To na tyle informacji dla zmotoryzowanych. Mam nadzieję, że są one dla was przydatne. Pamiętajcie: walczcie o siebie, bo jak widać, nikt inny o nas nie zadba.
To na tyle informacji dla zmotoryzowanych. Mam nadzieję, że są one dla was przydatne. Pamiętajcie: walczcie o siebie, bo jak widać, nikt inny o nas nie zadba.
Jestem pod wrażeniem. Bardzo dobry artykuł.
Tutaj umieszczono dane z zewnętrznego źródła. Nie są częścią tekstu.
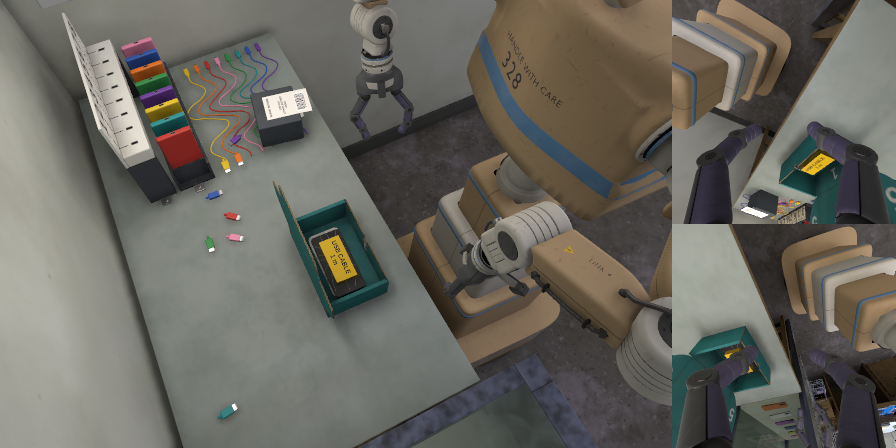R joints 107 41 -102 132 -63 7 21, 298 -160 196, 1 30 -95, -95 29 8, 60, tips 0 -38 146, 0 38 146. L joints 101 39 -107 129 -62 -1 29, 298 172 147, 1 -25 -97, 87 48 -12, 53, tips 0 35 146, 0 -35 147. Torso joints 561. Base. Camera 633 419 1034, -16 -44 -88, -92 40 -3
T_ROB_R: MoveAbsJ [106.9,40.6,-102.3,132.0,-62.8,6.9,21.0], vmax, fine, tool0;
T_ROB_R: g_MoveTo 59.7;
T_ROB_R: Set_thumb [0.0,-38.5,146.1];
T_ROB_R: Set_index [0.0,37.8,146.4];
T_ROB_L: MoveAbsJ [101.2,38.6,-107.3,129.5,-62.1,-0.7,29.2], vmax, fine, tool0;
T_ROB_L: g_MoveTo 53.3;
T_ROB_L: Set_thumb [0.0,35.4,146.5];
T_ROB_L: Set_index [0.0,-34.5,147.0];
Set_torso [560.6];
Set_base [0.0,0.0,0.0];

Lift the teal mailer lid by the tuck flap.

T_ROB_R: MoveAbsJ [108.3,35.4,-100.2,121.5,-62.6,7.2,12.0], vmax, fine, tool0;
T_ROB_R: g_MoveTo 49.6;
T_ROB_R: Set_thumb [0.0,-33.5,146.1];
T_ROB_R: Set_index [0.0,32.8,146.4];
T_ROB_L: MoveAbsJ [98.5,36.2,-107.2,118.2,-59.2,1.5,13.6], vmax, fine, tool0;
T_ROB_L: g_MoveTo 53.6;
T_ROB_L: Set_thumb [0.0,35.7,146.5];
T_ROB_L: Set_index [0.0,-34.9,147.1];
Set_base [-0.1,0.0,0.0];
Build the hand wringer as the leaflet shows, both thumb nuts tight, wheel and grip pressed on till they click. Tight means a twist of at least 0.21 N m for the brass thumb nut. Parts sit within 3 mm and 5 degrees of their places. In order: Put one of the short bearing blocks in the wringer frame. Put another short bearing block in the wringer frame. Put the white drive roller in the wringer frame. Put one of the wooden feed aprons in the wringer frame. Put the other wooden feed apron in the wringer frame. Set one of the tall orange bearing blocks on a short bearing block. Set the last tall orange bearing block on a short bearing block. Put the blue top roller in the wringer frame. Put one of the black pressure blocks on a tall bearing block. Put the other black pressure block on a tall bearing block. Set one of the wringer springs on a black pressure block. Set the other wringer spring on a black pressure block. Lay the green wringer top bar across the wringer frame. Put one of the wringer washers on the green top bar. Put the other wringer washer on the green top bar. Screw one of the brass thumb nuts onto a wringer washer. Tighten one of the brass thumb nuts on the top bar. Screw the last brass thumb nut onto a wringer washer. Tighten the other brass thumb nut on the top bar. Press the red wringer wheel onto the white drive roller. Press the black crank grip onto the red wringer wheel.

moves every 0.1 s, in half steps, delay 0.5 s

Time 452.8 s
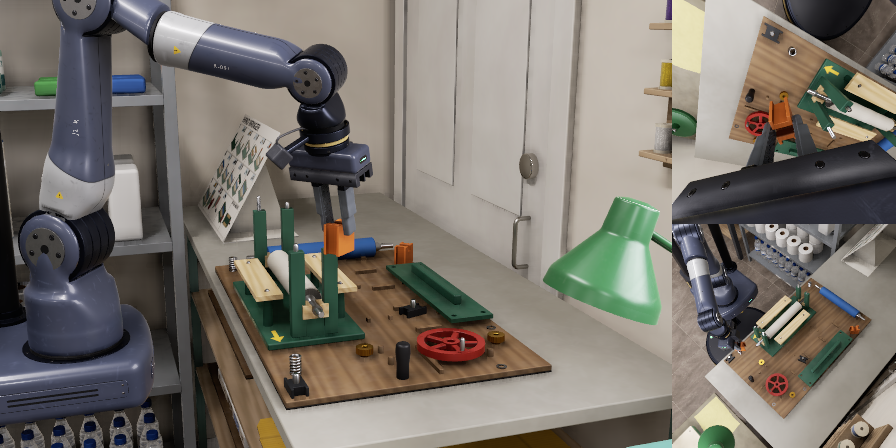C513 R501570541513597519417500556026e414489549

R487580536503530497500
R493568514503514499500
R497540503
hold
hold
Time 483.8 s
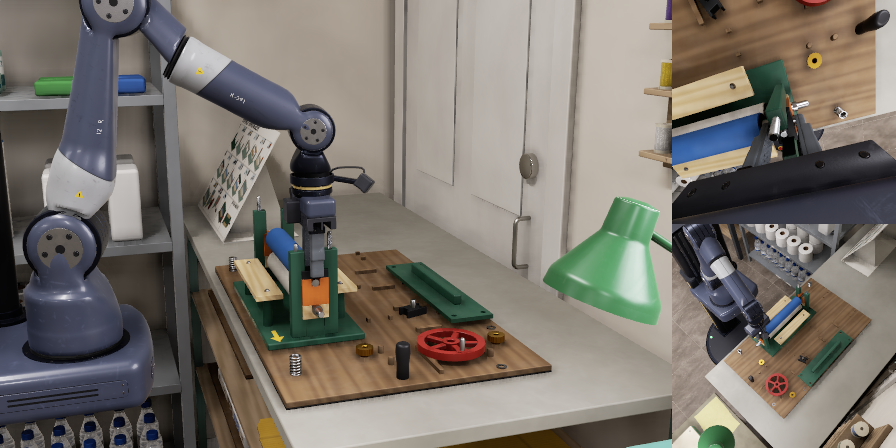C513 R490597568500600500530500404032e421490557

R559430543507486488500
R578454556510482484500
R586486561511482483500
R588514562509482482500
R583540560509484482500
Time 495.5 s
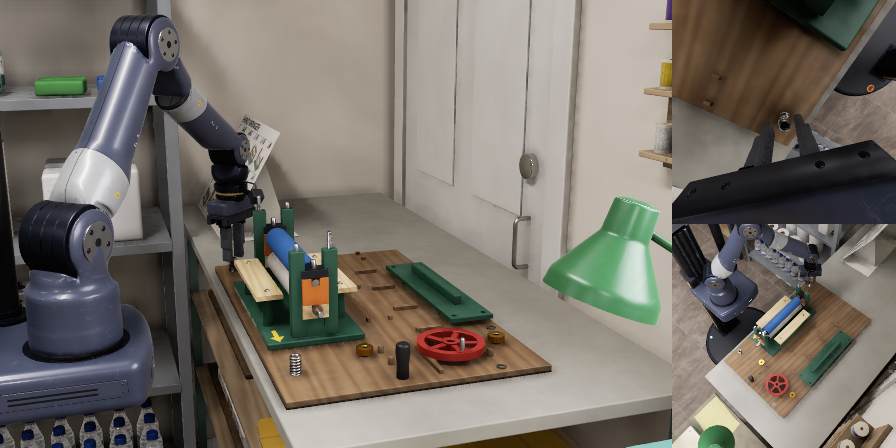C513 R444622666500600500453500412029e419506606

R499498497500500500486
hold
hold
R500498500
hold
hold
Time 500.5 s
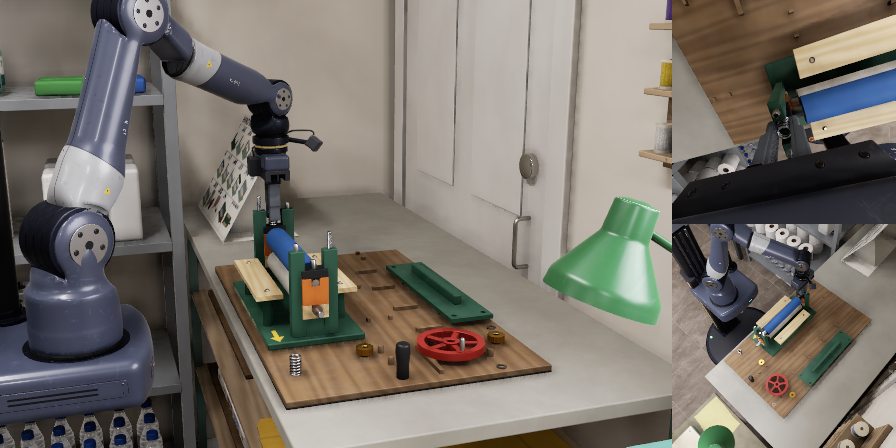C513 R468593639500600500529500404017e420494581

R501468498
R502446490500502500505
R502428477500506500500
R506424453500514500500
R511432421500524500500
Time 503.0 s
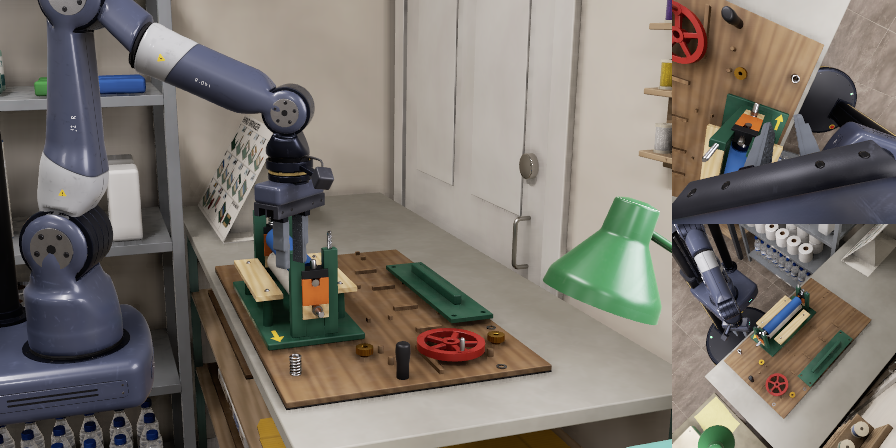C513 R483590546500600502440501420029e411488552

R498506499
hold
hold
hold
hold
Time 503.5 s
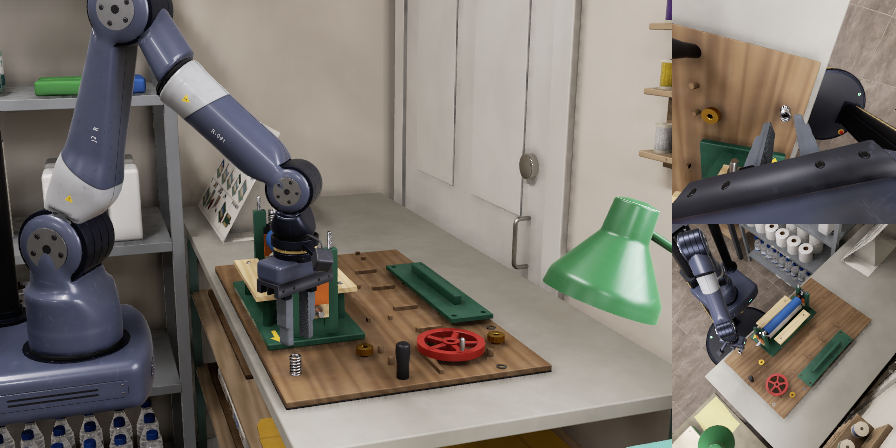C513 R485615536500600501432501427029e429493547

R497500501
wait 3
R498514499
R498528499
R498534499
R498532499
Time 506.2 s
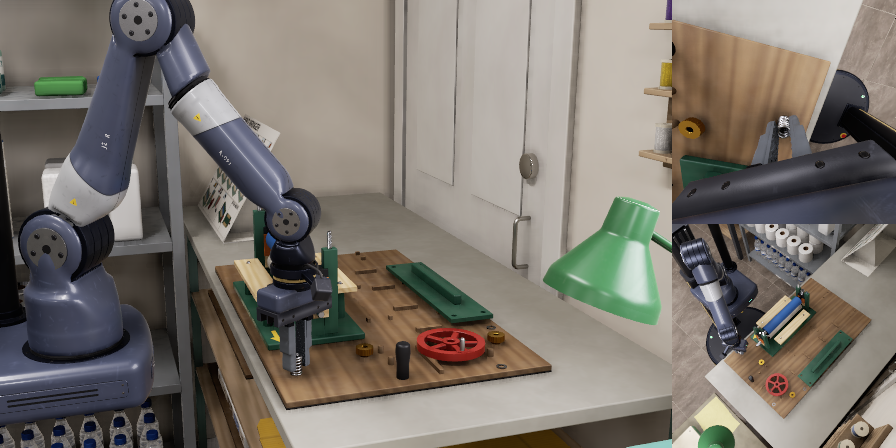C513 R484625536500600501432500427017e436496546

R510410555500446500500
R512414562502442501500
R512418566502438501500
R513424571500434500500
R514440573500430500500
OdpowiedzUsuńDziękuję. Staram się, jak mogę
UsuńZ pewnością trzeba mieć bardzo dobrą polisę, gdy w razie jakiejkolwiek kolizji będziemy ubezpieczeni. Ja takie ubezpieczenia OC i AC za każdym razem znajduję przez kalkulator https://kioskpolis.pl/kalkulator-oc-ac/ i wszystkim polecam go używać, gdy chcecie mieć dobre ubezpieczenie.
OdpowiedzUsuńMyślisz, że to dobre miejsce na taką reklamę?
UsuńBardzo ciekawy wpis. Pozdrawiam serdecznie.
OdpowiedzUsuńdzięki. Pozdrawiam również :-)
UsuńBardzo ciekawie napisane. Jestem pod wielkim wrażaniem.